UK: BGC contro il governo per le tasse sul gioco

Il Betting and Gaming Council contro il governo britannico
In Gran Bretagna tira un’aria pesante, tra il Governo di Sua Maestà e gli operatori del gioco, a causa di una proposta di modifica alla tassazione che non trova affatto d’accordo il settore. Nello specifico, l’HM Revenue and Customs ha proposto di introdurre una categoria fiscale unica, la Remote Betting and Gaming Duty, che sostituisca le tre aliquote attualmente in vigore.
Le imposte che la nuova categoria di prelievo andrebbe a cancellare sono Remote Gaming Duty, General Betting Duty e Pool Betting Duty. La nuova aliquota manterrebbe inoltre il modello attuale, adottato nel 2014, ovvero il principio del luogo di consumo. In base a tale principio, si applicano imposte non in base alla sede legale dell’operatore, ma alla residenza del cliente.
La tassazione attuale prevede un prelievo del 21% sui profitti lordi per il gioco online, che diventa del 15% per le scommesse (sia a totalizzatore che a quota fissa), mentre lo spread betting è al 10%. Il Betting and Gaming Council, gruppo che rappresenta operatori che contribuiscono per quasi 7 miliardi di sterline all’economia britannica, occupando quasi 110mila persone, non è affatto d’accordo con la proposta.

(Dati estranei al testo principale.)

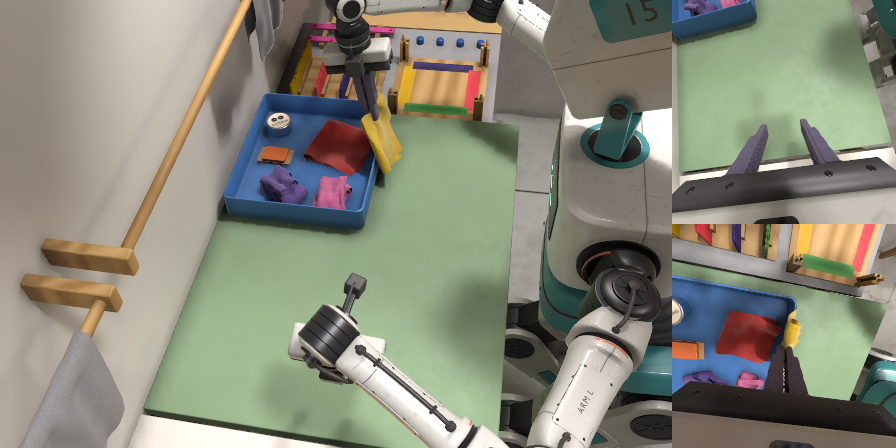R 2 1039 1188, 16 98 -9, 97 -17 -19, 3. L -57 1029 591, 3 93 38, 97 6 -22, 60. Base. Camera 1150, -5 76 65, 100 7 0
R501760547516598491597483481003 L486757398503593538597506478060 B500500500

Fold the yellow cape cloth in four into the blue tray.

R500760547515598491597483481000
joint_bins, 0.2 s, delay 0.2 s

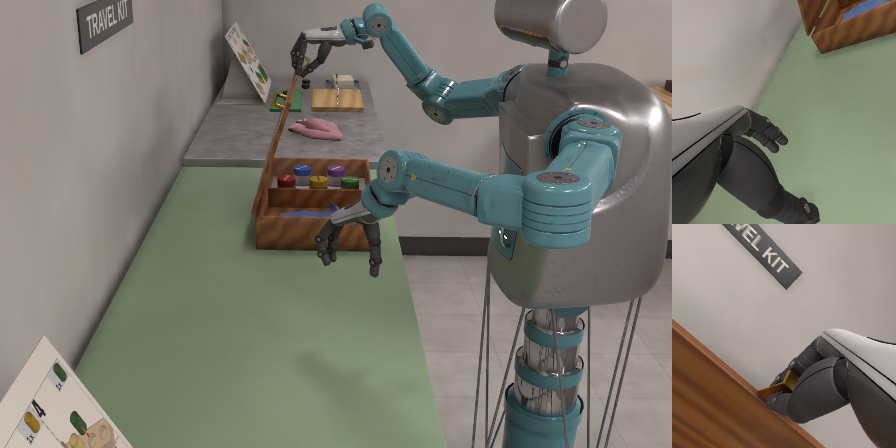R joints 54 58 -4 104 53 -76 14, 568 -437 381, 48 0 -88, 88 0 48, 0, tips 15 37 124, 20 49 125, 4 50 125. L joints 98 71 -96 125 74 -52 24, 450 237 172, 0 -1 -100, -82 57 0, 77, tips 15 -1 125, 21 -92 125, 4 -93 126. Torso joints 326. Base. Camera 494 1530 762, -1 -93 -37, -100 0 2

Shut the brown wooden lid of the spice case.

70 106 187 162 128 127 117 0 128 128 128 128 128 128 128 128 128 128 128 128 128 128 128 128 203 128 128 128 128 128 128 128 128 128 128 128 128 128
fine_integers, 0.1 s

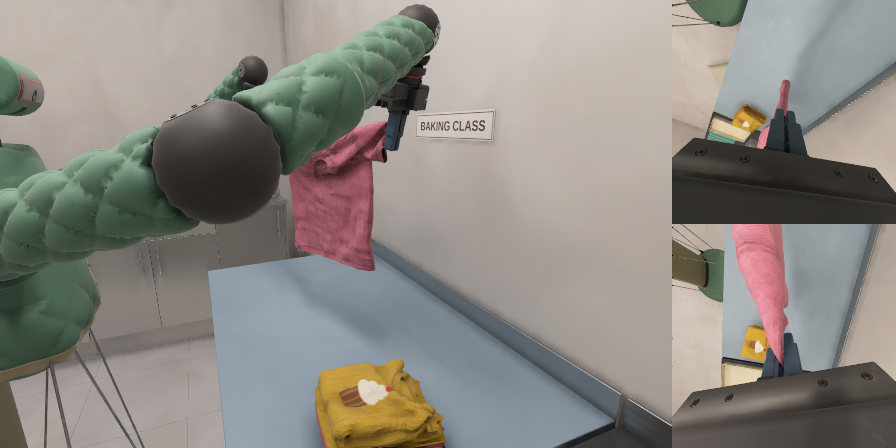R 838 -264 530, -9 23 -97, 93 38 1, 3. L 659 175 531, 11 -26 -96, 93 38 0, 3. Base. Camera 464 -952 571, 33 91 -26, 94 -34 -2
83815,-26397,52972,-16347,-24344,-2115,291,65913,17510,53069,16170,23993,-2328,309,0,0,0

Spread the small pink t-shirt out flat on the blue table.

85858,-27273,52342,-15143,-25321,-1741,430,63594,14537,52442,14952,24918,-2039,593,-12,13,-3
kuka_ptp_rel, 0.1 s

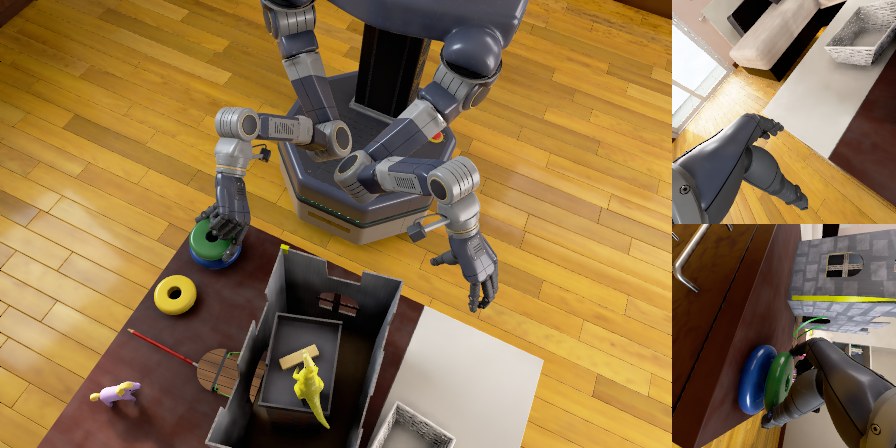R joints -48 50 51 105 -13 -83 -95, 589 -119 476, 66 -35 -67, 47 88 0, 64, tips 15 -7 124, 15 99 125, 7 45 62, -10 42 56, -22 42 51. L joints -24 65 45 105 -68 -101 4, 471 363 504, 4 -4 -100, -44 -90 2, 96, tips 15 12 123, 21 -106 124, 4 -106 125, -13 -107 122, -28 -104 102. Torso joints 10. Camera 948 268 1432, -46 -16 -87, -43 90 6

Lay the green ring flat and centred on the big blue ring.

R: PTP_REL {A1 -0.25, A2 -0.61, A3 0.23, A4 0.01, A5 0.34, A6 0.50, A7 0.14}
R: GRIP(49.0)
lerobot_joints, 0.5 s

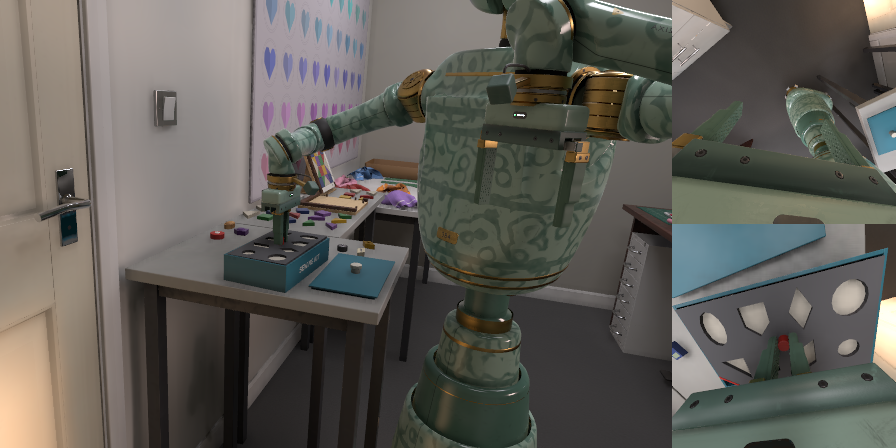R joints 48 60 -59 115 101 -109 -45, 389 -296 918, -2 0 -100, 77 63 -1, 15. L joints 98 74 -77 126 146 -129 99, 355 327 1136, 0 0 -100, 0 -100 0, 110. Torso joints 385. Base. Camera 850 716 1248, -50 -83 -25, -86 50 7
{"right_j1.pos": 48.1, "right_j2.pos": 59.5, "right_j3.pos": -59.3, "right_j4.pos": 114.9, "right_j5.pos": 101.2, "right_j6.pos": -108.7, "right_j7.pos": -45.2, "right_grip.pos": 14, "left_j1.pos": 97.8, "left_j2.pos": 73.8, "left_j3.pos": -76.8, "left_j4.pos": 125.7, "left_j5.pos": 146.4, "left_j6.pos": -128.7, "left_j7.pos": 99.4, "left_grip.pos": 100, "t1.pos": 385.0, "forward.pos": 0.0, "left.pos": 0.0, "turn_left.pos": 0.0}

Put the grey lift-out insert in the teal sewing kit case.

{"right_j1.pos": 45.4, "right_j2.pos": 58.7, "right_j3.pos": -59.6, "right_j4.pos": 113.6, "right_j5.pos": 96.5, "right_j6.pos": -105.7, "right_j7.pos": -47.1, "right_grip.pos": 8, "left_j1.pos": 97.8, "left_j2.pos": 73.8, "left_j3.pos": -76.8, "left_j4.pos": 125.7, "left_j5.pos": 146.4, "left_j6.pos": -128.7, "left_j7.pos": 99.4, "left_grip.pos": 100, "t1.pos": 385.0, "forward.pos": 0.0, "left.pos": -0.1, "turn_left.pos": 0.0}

Le prospettive in UK e il confronto con l’Italia
Il rischio che paventano i rappresentanti del BGC è che un aumento della tassazione (che deriverebbe dall’accorpamento in una imposta unica) possa spingere gli appassionati inglesi verso il gioco illegale. Lo confermerebbe anche un sondaggio, commissionato dalla stessa BGC a YouGov, in cui il 65% degli intervistati ritiene possibile un boom dei siti non autorizzati, mentre il 23% lo ritiene improbabile.

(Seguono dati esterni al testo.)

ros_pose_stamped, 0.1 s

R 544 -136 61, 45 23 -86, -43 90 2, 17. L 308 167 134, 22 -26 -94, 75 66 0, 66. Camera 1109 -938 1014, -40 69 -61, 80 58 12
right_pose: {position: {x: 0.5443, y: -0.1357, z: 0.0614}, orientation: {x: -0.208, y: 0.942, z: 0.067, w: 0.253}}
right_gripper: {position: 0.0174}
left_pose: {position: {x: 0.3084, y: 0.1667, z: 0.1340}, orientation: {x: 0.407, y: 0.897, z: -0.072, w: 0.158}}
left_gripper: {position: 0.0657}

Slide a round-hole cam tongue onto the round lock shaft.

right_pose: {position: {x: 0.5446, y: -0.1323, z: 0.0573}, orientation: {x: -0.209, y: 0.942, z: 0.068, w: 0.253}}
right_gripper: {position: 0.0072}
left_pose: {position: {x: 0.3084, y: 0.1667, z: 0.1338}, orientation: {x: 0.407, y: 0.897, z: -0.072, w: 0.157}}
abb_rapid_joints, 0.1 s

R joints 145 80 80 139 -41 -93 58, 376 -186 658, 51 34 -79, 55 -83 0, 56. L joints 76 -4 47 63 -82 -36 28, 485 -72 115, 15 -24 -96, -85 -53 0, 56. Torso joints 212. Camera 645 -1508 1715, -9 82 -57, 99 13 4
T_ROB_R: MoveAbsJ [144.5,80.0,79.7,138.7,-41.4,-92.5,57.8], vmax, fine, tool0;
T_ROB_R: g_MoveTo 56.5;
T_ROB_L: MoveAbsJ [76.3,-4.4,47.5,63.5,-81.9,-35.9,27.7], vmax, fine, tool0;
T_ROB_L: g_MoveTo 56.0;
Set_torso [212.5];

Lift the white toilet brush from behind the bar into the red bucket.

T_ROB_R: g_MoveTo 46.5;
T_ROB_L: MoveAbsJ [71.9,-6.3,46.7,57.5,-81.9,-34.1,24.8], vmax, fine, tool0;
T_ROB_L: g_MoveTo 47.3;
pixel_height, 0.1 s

Si tratta di problemi delicati, che rischiano di minare l’industria di riferimento nel mondo per il gioco d’azzardo. E sono problemi che in Italia conosciamo bene. A tal proposito è interessante considerare quanto si paga in Italia: da noi vige una imposta unica sulle scommesse, sportive e non sportive, del 20% per quanto riguarda la raccolta fisica e del 24% per la raccolta online.

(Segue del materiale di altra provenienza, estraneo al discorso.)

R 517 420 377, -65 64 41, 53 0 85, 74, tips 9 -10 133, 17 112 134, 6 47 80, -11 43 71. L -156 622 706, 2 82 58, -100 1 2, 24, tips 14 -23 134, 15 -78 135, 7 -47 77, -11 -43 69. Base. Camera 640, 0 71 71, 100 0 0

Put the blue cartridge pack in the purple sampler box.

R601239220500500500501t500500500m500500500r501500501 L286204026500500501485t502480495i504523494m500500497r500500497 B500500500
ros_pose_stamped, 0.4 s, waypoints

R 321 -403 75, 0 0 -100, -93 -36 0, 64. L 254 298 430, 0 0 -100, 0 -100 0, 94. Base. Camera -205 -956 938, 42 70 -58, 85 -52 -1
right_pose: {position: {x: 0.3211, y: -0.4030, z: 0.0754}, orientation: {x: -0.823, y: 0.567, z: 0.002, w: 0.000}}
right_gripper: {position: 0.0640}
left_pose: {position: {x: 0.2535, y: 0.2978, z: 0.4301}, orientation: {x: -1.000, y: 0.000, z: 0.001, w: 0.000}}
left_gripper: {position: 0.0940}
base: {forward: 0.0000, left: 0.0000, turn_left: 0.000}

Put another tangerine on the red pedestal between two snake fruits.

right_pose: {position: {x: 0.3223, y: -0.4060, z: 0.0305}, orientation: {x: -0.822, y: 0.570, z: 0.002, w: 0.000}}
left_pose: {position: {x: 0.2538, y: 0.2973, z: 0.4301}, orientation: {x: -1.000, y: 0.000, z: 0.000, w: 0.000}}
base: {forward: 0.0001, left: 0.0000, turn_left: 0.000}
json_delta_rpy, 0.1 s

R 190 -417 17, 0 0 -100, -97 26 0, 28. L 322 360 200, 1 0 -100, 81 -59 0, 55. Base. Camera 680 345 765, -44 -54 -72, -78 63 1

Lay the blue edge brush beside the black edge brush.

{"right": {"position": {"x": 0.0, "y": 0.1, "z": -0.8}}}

L’imposta si intende sul profitto lordo, ovvero la differenza tra somme giocate e vincite corrisposte, ma è stata aumentata proprio lo scorso anno. Fino ad allora, infatti, l’imposta unica era del 18% per la rete fisica e del 22% per il gioco a distanza, ma anni di polemiche e di proposte demagogiche, arrivate per lo più da persone che ignorano le dinamiche specifiche del settore, hanno prodotto questa sorta di compromesso.